Indonesian Text Classification
Models and its Dataset for Indonesian Text Classification
Text Classification is the processing of labeling or organizing text data into groups. It forms a fundamental part of Natural Language Processing.
By Wilson Wongso, Steven Limcorn and AI-Research.id team
June 1, 2021
Models
Name | Description | Author | Link |
---|---|---|---|
Indo RoBERTa Emotion Classifier | Indo RoBERTa Emotion Classifier is emotion classifier based on Indo-roberta model. It was trained on the trained on IndoNLU EmoT dataset. The model used was Indo-roberta and was transfer-learned to an emotion classifier model.

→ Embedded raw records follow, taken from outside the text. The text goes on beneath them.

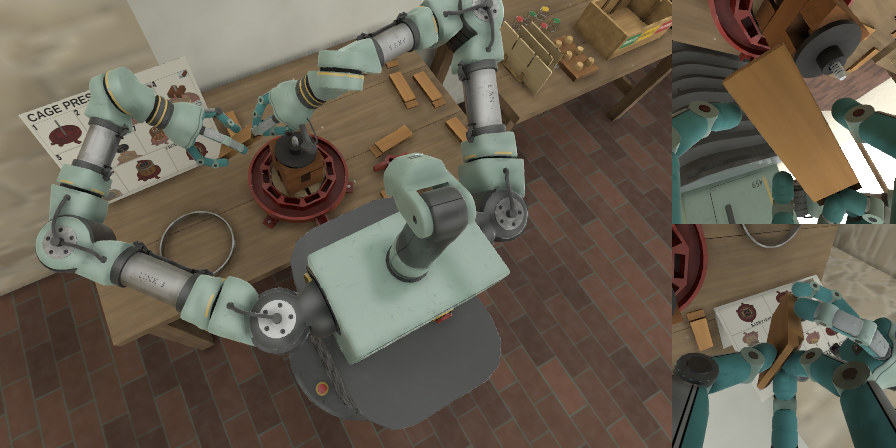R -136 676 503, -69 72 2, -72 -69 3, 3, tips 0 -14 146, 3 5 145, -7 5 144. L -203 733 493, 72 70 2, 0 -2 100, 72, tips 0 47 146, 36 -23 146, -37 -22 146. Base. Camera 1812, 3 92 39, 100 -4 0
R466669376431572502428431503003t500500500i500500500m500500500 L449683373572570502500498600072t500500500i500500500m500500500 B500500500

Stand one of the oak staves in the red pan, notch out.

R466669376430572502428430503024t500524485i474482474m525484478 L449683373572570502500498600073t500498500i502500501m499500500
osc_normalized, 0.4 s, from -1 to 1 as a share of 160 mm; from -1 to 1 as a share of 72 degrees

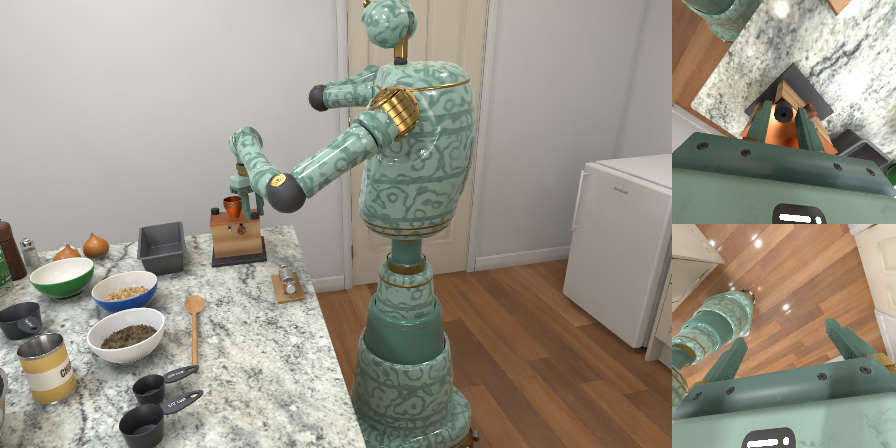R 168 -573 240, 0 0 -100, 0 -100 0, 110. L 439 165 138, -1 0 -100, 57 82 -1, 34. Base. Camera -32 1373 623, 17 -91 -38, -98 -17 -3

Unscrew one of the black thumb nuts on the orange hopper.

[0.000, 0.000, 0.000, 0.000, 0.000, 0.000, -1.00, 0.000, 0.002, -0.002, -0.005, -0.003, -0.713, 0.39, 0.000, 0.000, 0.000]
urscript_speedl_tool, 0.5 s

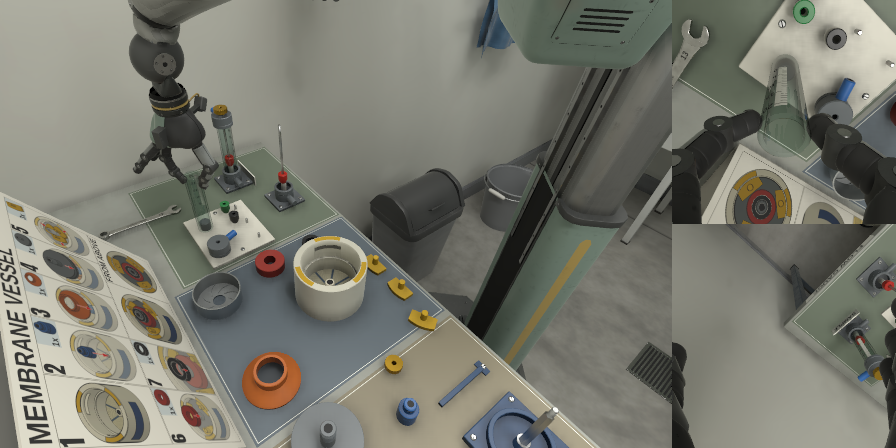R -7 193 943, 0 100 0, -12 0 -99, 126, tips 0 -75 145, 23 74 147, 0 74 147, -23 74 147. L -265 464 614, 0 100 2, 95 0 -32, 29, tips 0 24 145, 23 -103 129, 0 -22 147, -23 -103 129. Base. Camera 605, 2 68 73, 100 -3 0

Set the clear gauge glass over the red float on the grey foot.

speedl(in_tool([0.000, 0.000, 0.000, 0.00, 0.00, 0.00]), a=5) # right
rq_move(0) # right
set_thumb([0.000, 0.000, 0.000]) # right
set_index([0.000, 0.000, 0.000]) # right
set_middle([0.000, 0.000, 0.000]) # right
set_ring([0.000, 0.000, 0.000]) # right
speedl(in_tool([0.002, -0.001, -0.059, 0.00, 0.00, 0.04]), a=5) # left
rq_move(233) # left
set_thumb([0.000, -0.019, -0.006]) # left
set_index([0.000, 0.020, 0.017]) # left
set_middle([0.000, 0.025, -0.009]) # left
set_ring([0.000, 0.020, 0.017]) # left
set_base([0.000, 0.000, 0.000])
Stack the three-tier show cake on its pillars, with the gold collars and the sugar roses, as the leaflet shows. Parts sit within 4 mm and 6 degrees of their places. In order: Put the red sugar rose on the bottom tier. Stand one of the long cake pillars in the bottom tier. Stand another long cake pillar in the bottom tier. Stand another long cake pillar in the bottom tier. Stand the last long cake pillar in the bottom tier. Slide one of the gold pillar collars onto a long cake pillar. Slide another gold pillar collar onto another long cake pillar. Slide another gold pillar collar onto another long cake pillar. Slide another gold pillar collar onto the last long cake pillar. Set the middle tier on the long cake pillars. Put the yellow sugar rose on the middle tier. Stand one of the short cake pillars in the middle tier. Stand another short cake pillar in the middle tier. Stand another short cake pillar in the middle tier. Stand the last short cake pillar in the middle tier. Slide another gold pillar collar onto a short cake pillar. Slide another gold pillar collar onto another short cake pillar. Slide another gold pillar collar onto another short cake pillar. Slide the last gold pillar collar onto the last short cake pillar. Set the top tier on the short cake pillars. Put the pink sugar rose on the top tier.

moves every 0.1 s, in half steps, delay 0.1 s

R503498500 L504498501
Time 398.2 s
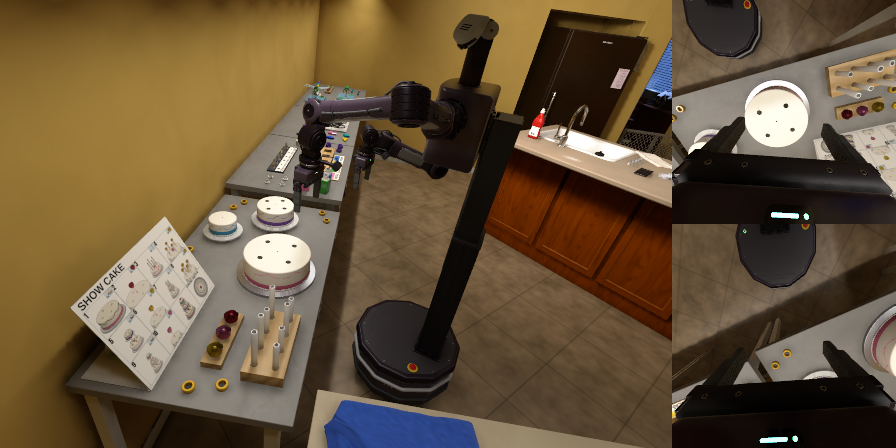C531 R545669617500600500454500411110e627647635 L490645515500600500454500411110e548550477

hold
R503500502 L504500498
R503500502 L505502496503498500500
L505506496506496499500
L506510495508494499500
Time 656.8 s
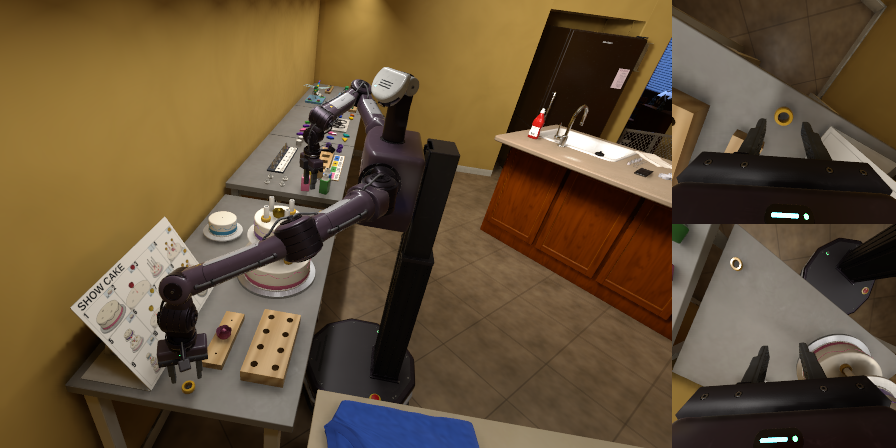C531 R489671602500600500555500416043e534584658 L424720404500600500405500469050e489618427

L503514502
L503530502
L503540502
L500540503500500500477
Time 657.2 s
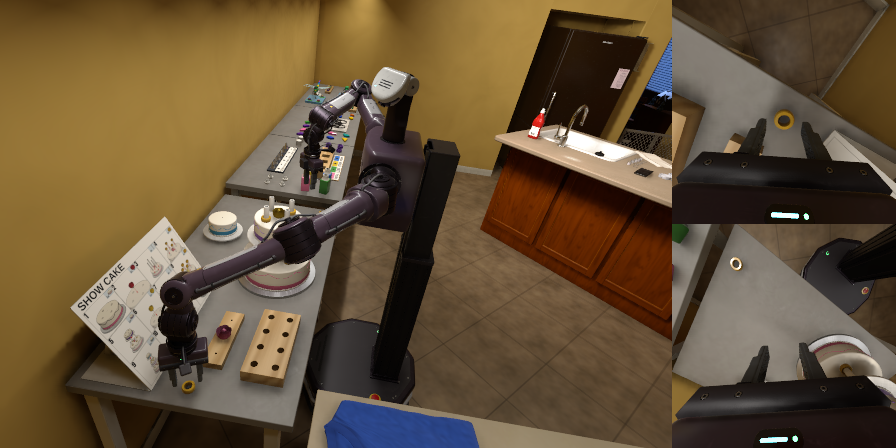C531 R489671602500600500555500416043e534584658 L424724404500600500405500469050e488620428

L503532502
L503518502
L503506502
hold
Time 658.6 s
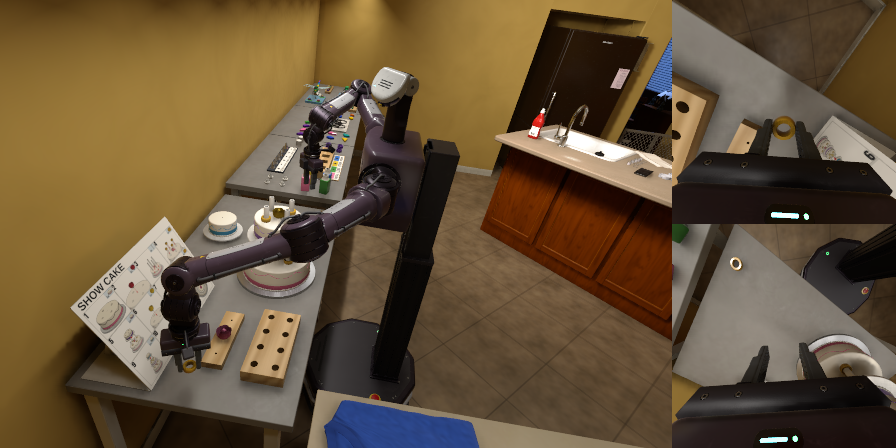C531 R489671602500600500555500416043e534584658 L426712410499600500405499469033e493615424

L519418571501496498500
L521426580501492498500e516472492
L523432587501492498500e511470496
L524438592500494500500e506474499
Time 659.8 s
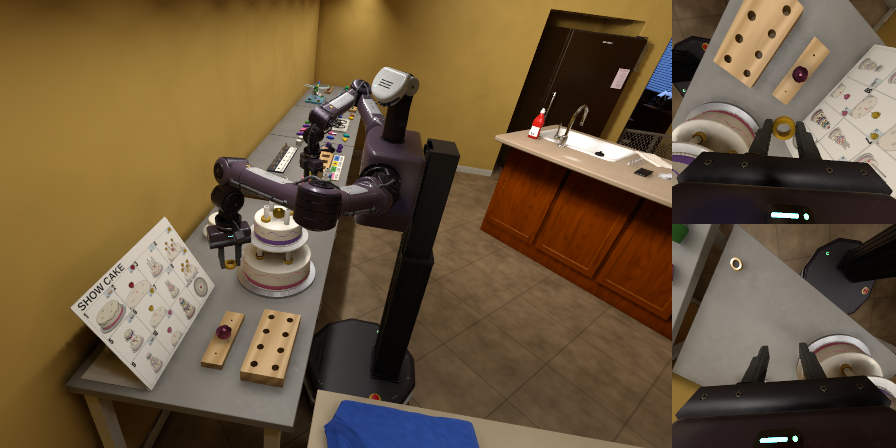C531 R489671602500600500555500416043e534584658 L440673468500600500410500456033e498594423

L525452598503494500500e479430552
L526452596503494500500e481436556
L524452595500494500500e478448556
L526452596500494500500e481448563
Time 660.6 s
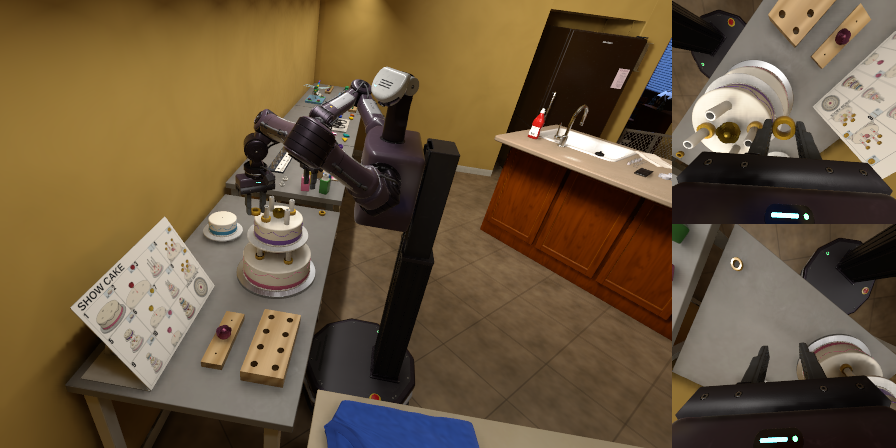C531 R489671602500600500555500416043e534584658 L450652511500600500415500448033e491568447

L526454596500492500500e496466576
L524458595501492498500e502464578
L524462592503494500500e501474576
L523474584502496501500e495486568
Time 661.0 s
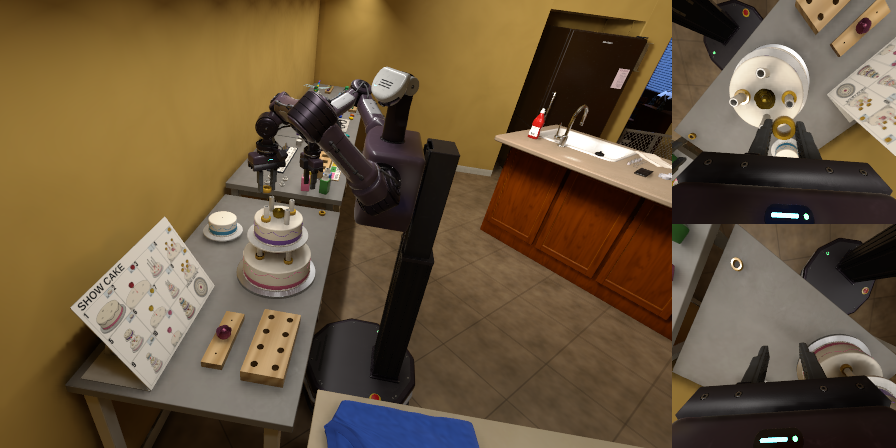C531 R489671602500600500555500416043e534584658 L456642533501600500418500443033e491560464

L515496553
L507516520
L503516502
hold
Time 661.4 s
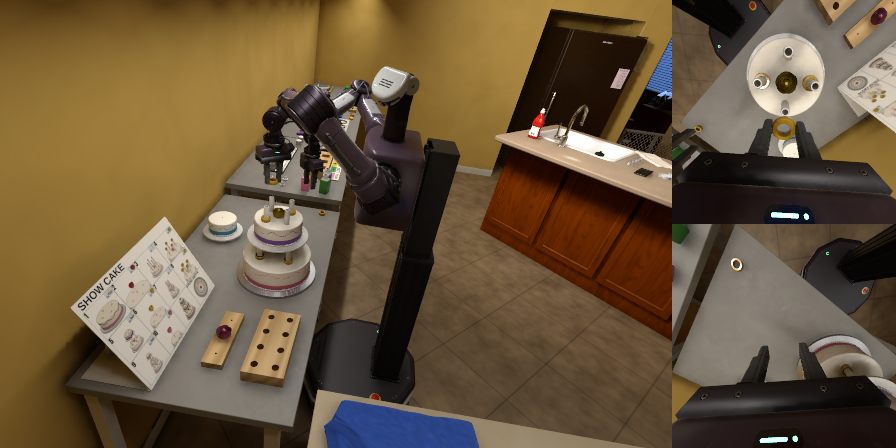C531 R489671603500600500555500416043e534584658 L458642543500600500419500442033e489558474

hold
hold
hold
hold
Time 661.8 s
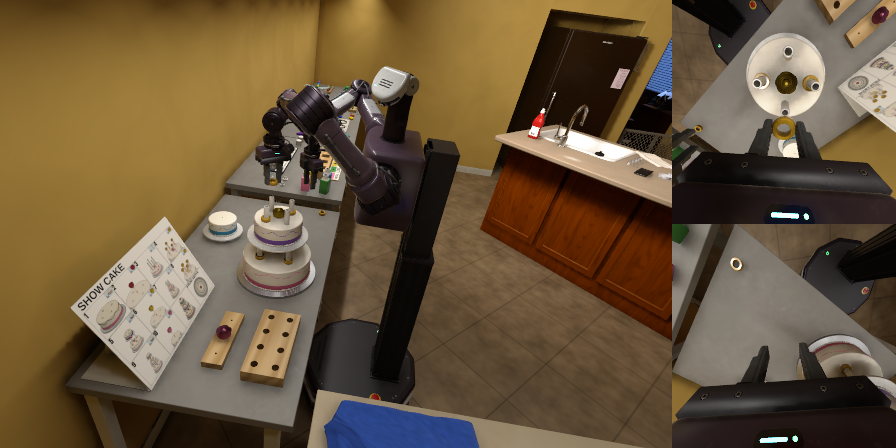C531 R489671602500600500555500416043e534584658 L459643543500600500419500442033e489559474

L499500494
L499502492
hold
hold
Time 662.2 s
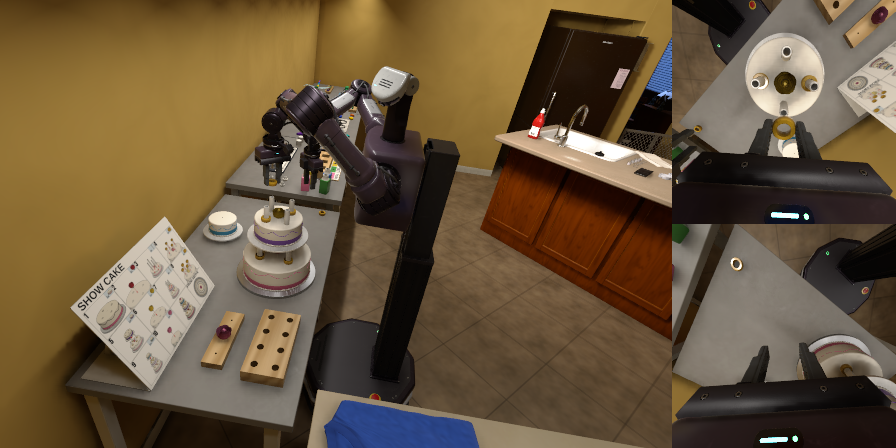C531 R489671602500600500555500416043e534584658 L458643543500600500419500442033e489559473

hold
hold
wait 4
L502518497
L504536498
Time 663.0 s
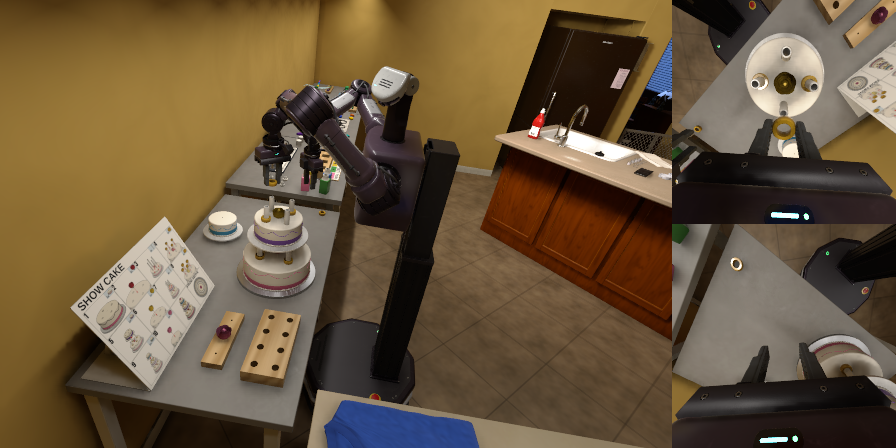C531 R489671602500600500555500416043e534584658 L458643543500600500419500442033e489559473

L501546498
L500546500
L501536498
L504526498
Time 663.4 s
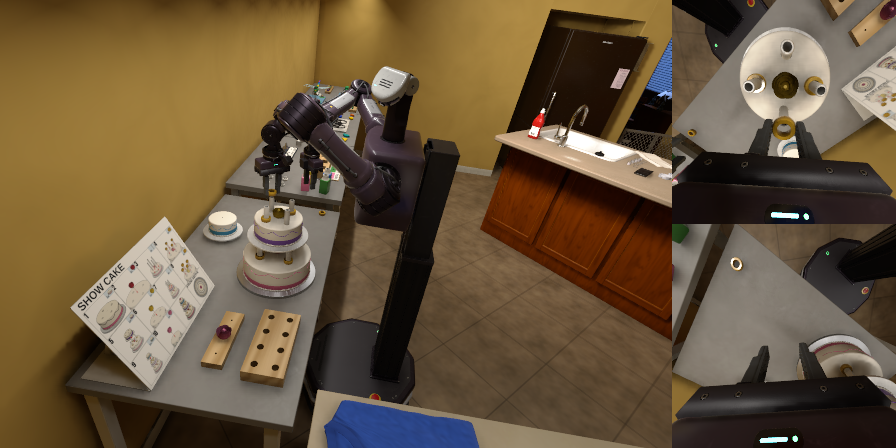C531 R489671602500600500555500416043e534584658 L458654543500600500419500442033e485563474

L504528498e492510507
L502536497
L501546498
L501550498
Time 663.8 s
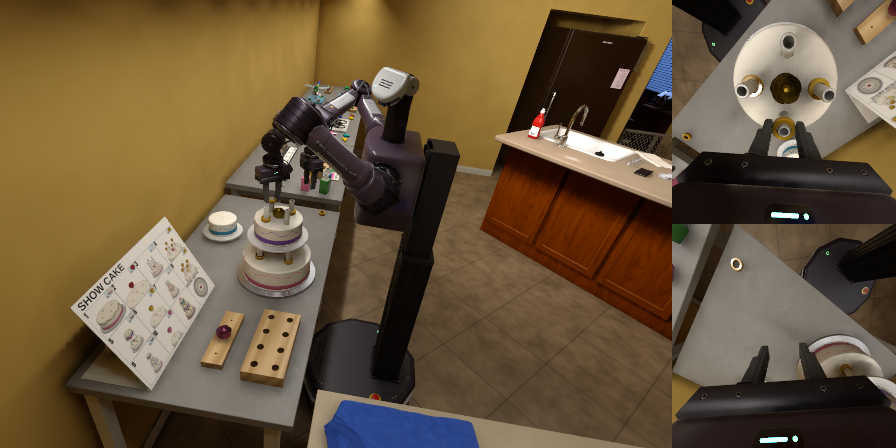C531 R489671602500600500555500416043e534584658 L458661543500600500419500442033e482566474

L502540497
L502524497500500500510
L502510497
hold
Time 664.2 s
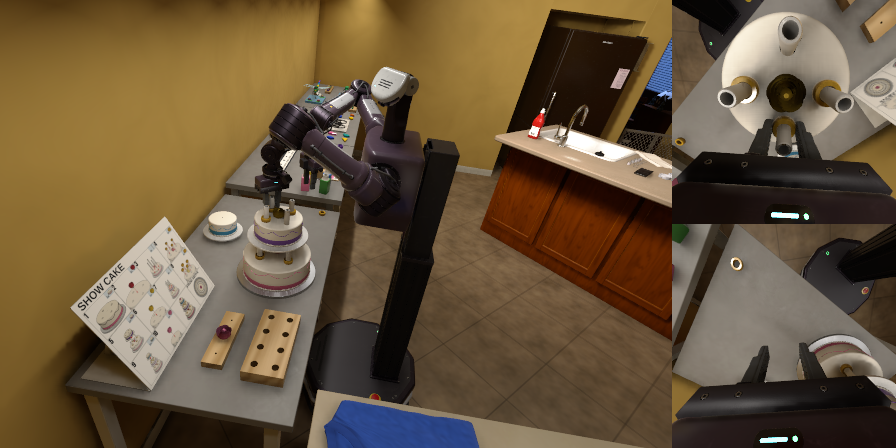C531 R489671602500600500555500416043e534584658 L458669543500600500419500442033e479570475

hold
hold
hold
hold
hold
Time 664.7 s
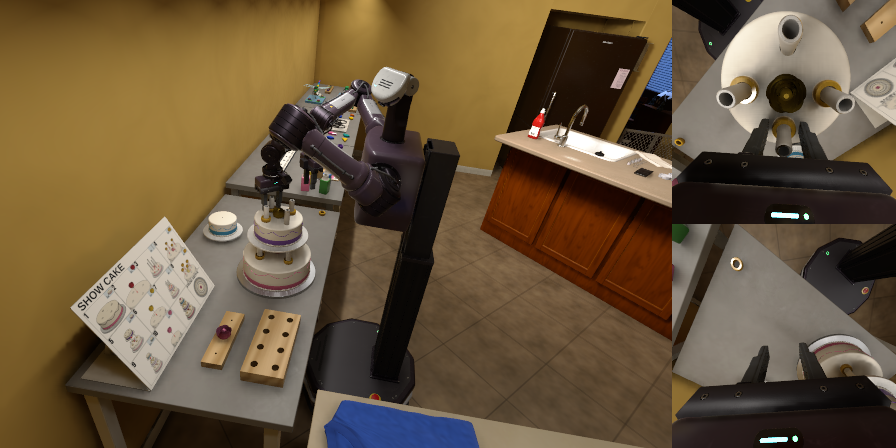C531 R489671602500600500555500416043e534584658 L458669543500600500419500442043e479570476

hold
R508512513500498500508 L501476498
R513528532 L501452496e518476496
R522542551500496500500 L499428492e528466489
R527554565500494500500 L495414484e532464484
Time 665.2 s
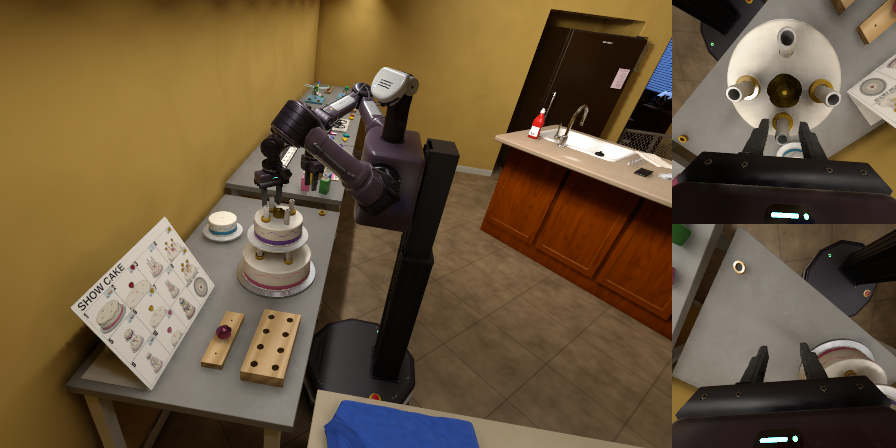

Based from the IndoNLU bencmark, the model achieve an f1-macro of 72.05%, accuracy of 71.81%, precision of 72.47% and recall of 71.94%. | Steven Limcorn | HuggingFace |
Indonesian RoBERTa Base Sentiment Classifier | Indonesian RoBERTa Base Sentiment Classifier is a sentiment-text-classification model based on the RoBERTa model. The model was originally the pre-trained Indonesian RoBERTa Base model, which is then fine-tuned on indonlu’s SmSA dataset consisting of Indonesian comments and reviews. | Wilson Wongso | HuggingFace |
Datasets
Name | Description | Author | Link |
---|---|---|---|
HoASA | An aspect-based sentiment analysis dataset consisting of hotel reviews collected from the hotel aggregator platform, AiryRooms. The dataset covers ten different aspects of hotel quality. Similar to the CASA dataset, each review is labeled with a single sentiment label for each aspect. There are four possible sentiment classes for each sentiment label: positive, negative, neutral, and positive-negative. The positivenegative label is given to a review that contains multiple sentiments of the same aspect but for different objects (e.g., cleanliness of bed and toilet). | A. N. Azhar, M. L. Khodra, and A. P. Sutiono | HuggingFace |
Indonesian Clickbait Headlines | The CLICK-ID dataset is a collection of Indonesian news headlines that was collected from 12 local online news publishers; detikNews, Fimela, Kapanlagi, Kompas, Liputan6, Okezone, Posmetro-Medan, Republika, Sindonews, Tempo, Tribunnews, and Wowkeren. | Andika William and Yunita Sari | HuggingFace |
CASA | An aspect-based sentiment analysis dataset consisting of around a thousand car reviews collected from multiple Indonesian online automobile platforms. The dataset covers six aspects of car quality. We define the task to be a multi-label classification task, where each label represents a sentiment for a single aspect with three possible values: positive, negative, and neutral. | Arfinda Ilmania, Abdurrahman, Samuel Cahyawijaya, Ayu Purwarianti | HuggingFace |
SmSA | This sentence-level sentiment analysis dataset is a collection of comments and reviews in Indonesian obtained from multiple online platforms. The text was crawled and then annotated by several Indonesian linguists to construct this dataset. There are three possible sentiments on the SmSA dataset: positive, negative, and neutral. | Ayu Purwarianti and Ida Ayu Putu Ari Crisdayanti | HuggingFace |
WReTE | The Wiki Revision Edits Textual Entailment dataset consists of 450 sentence pairs constructed from Wikipedia revision history. The dataset contains pairs of sentences and binary semantic relations between the pairs. The data are labeled as entailed when the meaning of the second sentence can be derived from the first one, and not entailed otherwise. | Ken Nabila Setya and Rahmad Mahendra | HuggingFace |
EmoT | An emotion classification dataset collected from the social media platform Twitter. The dataset consists of around 4000 Indonesian colloquial language tweets, covering five different emotion labels: anger, fear, happy, love, and sadness. | Mei Silviana Saputri, Rahmad Mahendra, and Mirna Adriani | HuggingFace |
SentiWS | This dataset add sentiment lexicons for 81 languages generated via graph propagation based on a knowledge graph–a graphical representation of real-world entities and the links between them. | Chen, Yanqing and Skiena, Steven | HuggingFace |
WiLI-2018 | WiLI-2018, the Wikipedia language identification benchmark dataset, contains 235000 paragraphs of 235 languages. The dataset is balanced and a train-test split is provided. | Thoma, Martin | HuggingFace |